Whether this actually is a cause of autism is, as yet, unproven. But it is telling that many autistic people have a genetic defect which interferes with their sulphur metabolism. The Clostridia in their guts could thus be pushing them over the edge.

The microbiome, made much easier to study by new DNA-sequencing technology (which lets you distinguish between bugs without having to grow them on Petri dishes), is thus a trendy area of science. That, in itself, brings risks. It is possible that long-term neglect of the microbes within is being replaced by excessive respect, and that some of the medical importance now being imputed to the microbiome may prove misplaced.

Whether or not that is true, though, there is no doubt that the microbiome does feed people, does help keep their metabolisms ticking over correctly and has at least some, and maybe many, ways of causing harm. And it may do one other thing: it may link the generations in previously unsuspected ways.

A lot of the medical conditions the microbiome is being implicated in are puzzling. They seem to run in families, but no one can track down the genes involved. This may be because the effects are subtly spread between many different genes. But it may also be that some—maybe a fair few—of those genes are not to be found in the human genome at all.

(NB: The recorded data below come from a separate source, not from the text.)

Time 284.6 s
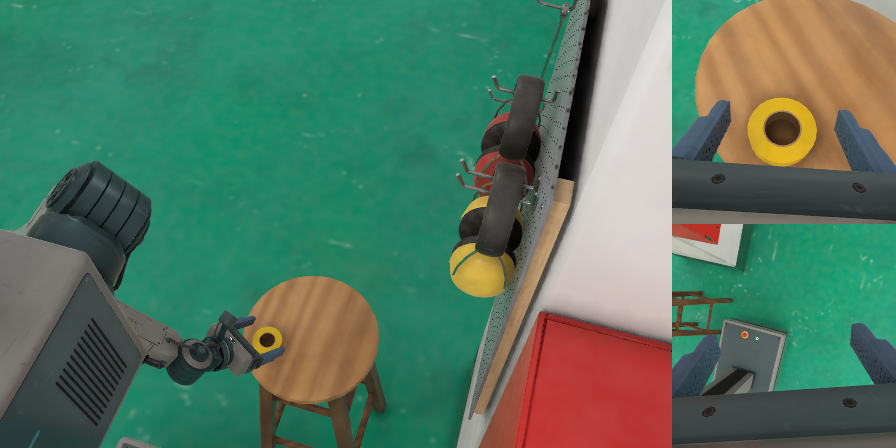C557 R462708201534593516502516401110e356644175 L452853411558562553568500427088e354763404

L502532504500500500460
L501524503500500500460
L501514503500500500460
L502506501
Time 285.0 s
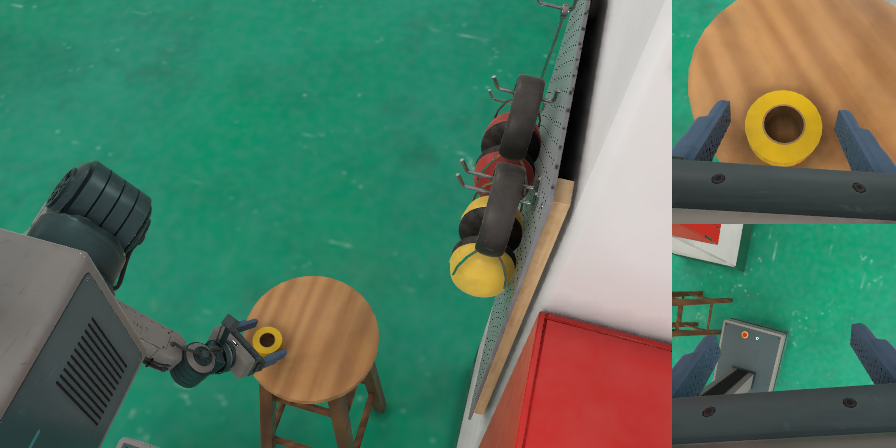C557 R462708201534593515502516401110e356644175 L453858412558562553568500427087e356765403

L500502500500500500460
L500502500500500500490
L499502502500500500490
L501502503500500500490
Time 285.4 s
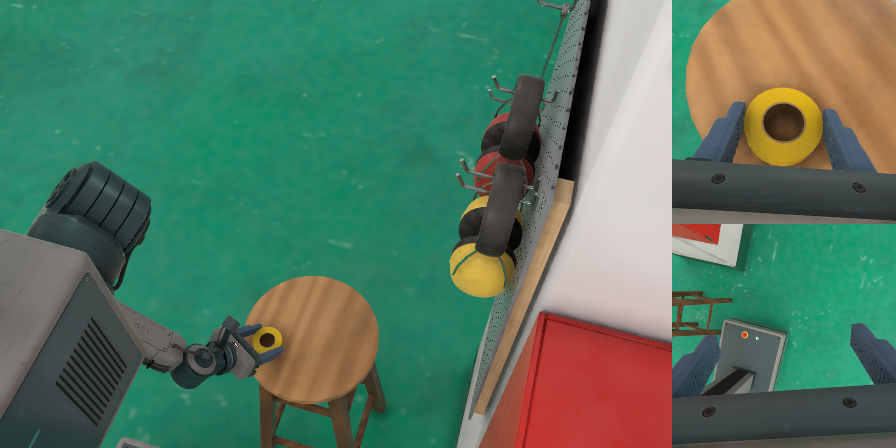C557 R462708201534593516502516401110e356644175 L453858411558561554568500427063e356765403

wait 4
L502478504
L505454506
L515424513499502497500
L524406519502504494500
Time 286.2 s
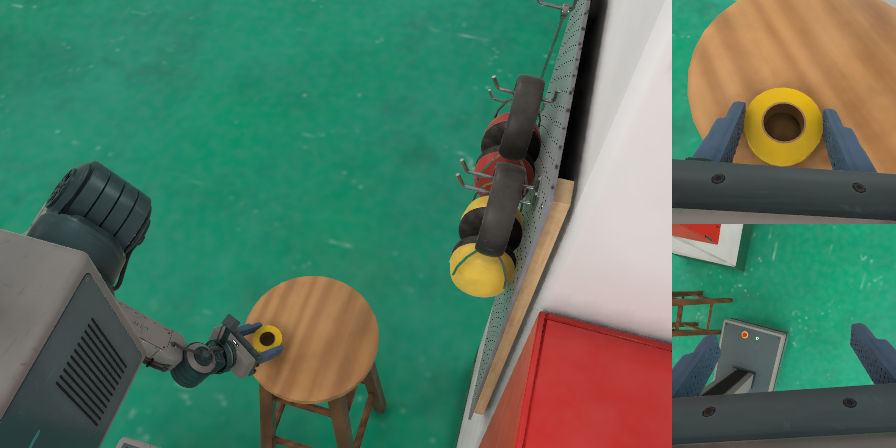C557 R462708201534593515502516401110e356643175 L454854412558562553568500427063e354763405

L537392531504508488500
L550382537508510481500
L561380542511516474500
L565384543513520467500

Though less reliably so than the genes in egg and sperm, microbiomes, too, can be inherited. Many bugs are picked up directly from the mother at birth. Others arrive shortly afterwards from the immediate environment. It is possible, therefore, that apparently genetic diseases whose causative genes cannot be located really are heritable, but that the genes which cause them are bacterial.

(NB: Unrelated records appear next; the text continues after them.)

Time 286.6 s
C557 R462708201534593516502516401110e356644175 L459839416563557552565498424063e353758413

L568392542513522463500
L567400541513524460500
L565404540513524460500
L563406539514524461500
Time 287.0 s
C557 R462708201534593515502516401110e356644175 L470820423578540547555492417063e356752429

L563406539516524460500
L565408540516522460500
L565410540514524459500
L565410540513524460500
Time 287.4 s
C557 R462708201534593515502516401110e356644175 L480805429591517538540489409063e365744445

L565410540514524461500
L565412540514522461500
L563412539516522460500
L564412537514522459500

This is of more than merely intellectual interest. Known genetic diseases are often hard to treat and always incurable. The best that can be hoped for is a course of drugs for life. But the microbiome is medically accessible and manipulable in a way that the human genome is not. It can be modified, both with antibiotics and with transplants. If the microbiome does turn out to be as important as current research is hinting, then a whole new approach to treatment beckons.